Schon Stunden vor dem Schließen der Wahlurnen hatten staatsnahe Umfraginstitute am Sonntag einen haushohen Sieg für den diktatorischen Amtsinhaber Alexander Lukaschenko verkündet. Davon war ohnehin jeder ausgegangen. Und weil in der weißrussischen Mentalität ein Regime ein Schicksal ist, geht man auch dementsprechend damit um: Hat man sich einmal damit abgefunden, lebt es sich leichter.

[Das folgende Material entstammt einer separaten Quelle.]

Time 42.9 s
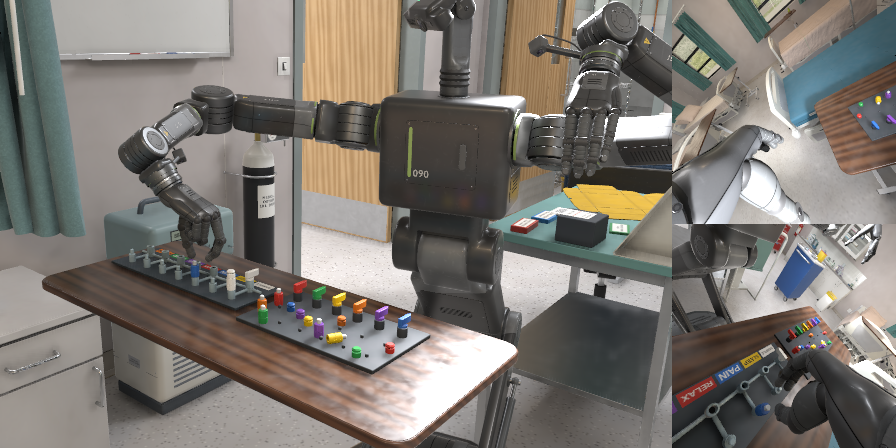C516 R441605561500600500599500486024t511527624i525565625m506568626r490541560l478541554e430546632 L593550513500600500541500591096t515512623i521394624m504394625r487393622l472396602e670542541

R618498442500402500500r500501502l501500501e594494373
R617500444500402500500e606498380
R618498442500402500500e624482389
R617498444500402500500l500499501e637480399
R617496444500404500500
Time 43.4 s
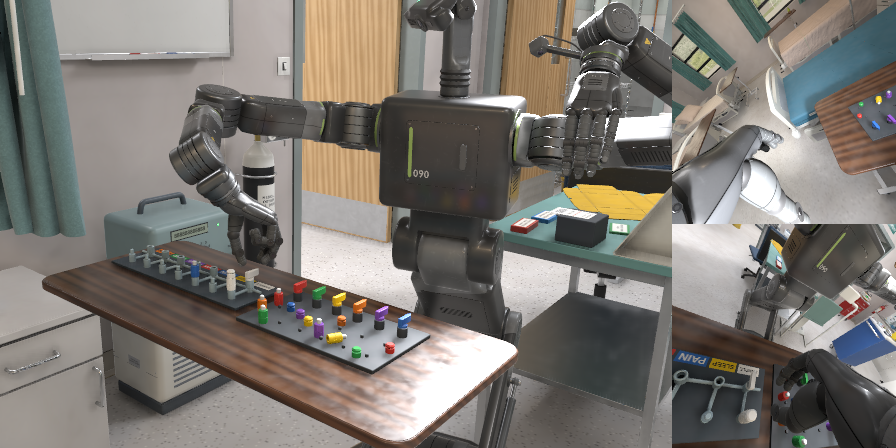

Gegen acht Uhr Abend kam Unruhe im Restaurant auf. "Schließen oder nicht schließen", überlegte die Restaurantbesitzerin laut: "Mir wird bange." Wie die Gäste wusste auch sie nicht, wie sie sich verhalten sollte, als die Straße immer belebter wurde. Wenige hundert Meter weiter auf dem Oktoberplatz versammelte die Opposition die Leute zum friedlichen Protest gegen die Wahlfälschungen.

Hals umdrehen

Den Hals werde er all jenen umdrehen, die etwas gegen den Staat unternehmen, hatte Alexander Lukaschenko noch am Samstag gewarnt. In Weißrussland ist das keine leere Phrase. "Mit Demonstrationen erreicht man bei uns nichts. Das einzige, was du bekommst, sind Schläge auf die Nieren", sagte ein Taxifahrer.

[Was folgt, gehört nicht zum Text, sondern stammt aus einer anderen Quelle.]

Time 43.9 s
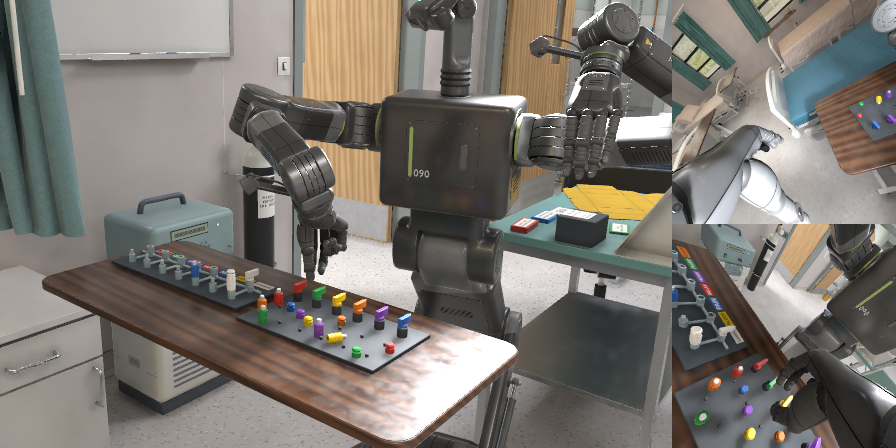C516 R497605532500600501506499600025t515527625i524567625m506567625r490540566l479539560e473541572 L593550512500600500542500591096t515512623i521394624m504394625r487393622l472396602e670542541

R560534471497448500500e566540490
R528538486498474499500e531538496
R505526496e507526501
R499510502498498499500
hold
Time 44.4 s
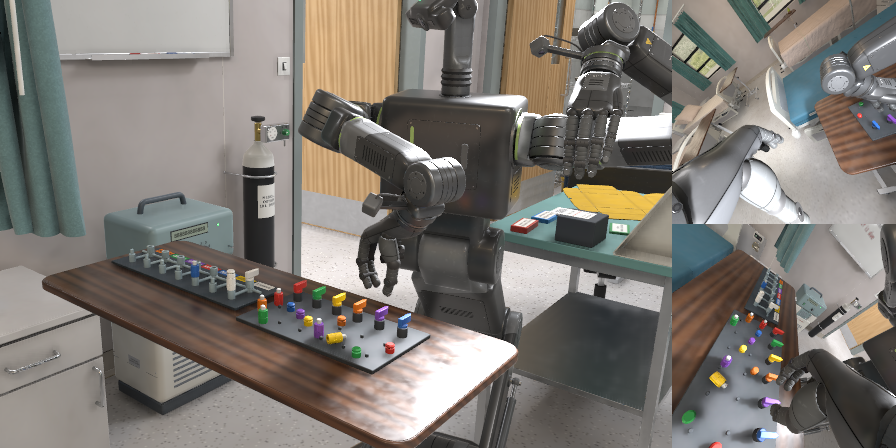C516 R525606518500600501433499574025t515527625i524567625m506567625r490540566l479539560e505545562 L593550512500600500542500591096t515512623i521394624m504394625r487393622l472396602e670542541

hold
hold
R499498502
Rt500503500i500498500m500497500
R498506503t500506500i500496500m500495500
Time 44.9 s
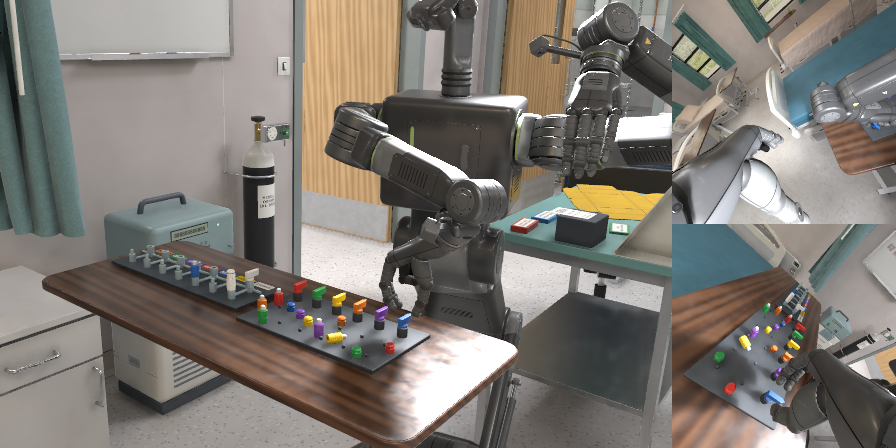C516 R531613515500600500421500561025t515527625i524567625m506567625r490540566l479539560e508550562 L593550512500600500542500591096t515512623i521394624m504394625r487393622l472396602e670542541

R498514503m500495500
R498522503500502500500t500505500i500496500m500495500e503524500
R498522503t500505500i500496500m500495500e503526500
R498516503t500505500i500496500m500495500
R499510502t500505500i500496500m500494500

Die Staatsmacht war am Sonntagabend nicht weniger irritiert als die Demonstranten selbst. Keine der Seiten hatte damit gerechnet, dass über 15.000 Leute den Drohungen trotzen und drei Stunden im dichten Schneegestöber ausharren würden. Was folgte, war ein gegenseitiges Abtasten. Jede Bewegung registrierten die zahllosen Sicherheitskräfte nervös.

Und teils schon nicht mehr geheim, sondern für jedermann hörbar, gab die zivil gekleidete Staatssicherheit die Losungen auf den Plakaten und das Auftauchen neuer Plakatträger ans Koordinationszentrum durch. Dort hat man offenbar entschieden, für das Erste nicht einzugreifen - weil zu viele ausländische Beobachter da sind, vermuteten manche, andere sahen die Hand des Moskauer Kreml am Werk, der den jähzornigen Lukaschenko zur Mäßigung überredet habe.

Die Angst sitzt tief

Die Minsker Demonstranten waren weit von einer kritischen Masse entfernt, die eine weitere Revolution hätte lostreten können. Zu tief sitzt die Angst. "Meine Familie ruft mich nach Hause. Sie sagt, man wird auf die Demonstranten schießen", erzählte ein TV-Produzent, der im Zuge der Knebelung der Medien unter Lukaschenko entlassen worden war. "Aber noch bleibe ich. Ich habe ihnen versprochen, mich etwas abseits von der Menge zu stellen." Dort standen viele und wussten nicht so recht, ob sie mehr Aktivität zeigen sollten.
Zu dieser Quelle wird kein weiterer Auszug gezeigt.